My Dad was an excellent ping-pong player who beat me soundly every time we played. There was nothing fancy about his style – he wound up and smashed the ball with wicked speed, using a super-hard paddle he’d had since his youth. His aggressive style and precisely placed shots were too much for me to handle … or so I thought.


One night after he'd gotten the best of me once again, he asked the question I should have been asking myself all along:


“Do you know why you keep losing?”


“Because you’re better than me,” I told him.


“No,” he said. “You’re as good as I am. The problem is, you don’t think you can win. When you’re down by a few points, you give up mentally because you've got it in your head that I’ll beat you.” He paused and then added: “When you start believing you can win, you’ll win.”


A few nights later I beat him for the first time, which made both of us proud. I wish he could have been there to see me when I tasted the real fruits of his advice 12 years later ...



My father's classic hard-faced ping-pong paddle from the 1930s.
My father's ping-pong paddle, which is my most treasured keepsake from him. Unlike modern paddles with a soft, spongy surface that's built for spin, my Dad's old school paddle from the 1930s has a rock-hard surface that maximizes speed.

Flash forward to 1985.


I was playing in a ping-pong tournament on the island of St. Kitts. I’d reached the finals and found myself facing a tall, obnoxious dude from Texas who was thoroughly humiliating me. He was up 18-3 in the 21-point game and he was laughing at me as I floundered.


The outcome seemed certain. All the big guy needed was three more points and he’d be the champion. I had no margin for error. If I made even one or two mistakes, I’d be the lopsided loser he thought I was.


At that moment, my Dad’s advice came back to me as clearly as the loud THOCK sound made by his hard-faced paddle when it hit the ball. His message was simple but powerful:


“Never give up. If you think you can win, you can do it.”

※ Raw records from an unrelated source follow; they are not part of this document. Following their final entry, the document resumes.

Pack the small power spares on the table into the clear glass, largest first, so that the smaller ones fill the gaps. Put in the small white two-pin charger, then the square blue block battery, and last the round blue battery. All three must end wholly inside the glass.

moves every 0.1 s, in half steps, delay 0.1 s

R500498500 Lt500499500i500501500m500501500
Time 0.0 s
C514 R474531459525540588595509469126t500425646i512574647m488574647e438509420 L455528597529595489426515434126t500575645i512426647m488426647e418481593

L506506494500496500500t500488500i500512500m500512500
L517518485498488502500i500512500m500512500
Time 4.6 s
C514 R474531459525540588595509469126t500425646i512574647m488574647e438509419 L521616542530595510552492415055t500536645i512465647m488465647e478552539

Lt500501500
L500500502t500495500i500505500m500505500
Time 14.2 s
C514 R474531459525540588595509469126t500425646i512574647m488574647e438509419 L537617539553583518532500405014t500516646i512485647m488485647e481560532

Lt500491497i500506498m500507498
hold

I took a deep breath, sharpened my concentration and toughened my resolve. Focusing on one point at a time, I took the next point … and the next … and the next. With each point that I clawed back, I watched the smirk slowly fading from my opponent’s face. When the game was over, I’d managed to win 18 points in a row to claim the tournament championship – leaving no trace of a smirk or hint of laughter coming from the other side of the table.

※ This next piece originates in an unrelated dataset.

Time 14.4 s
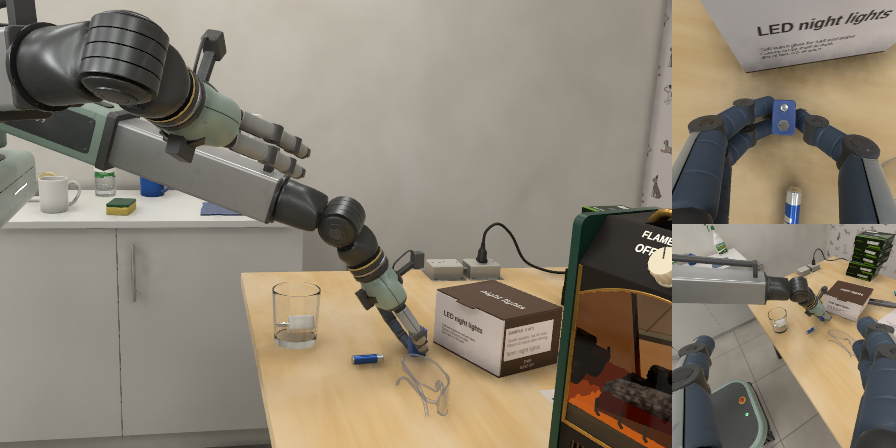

The lesson my father taught me has served me well over the years – in sports, in my career, in my current battle with a rare blood cancer. Even when the odds seem insurmountable, we should never throw in the towel. Even when we feel outmatched, we should maintain the unflappable conviction that we can win. My father taught me that even when we're down 18-3 in life, we can pull off a surprising upset if we keep giving it everything we've got.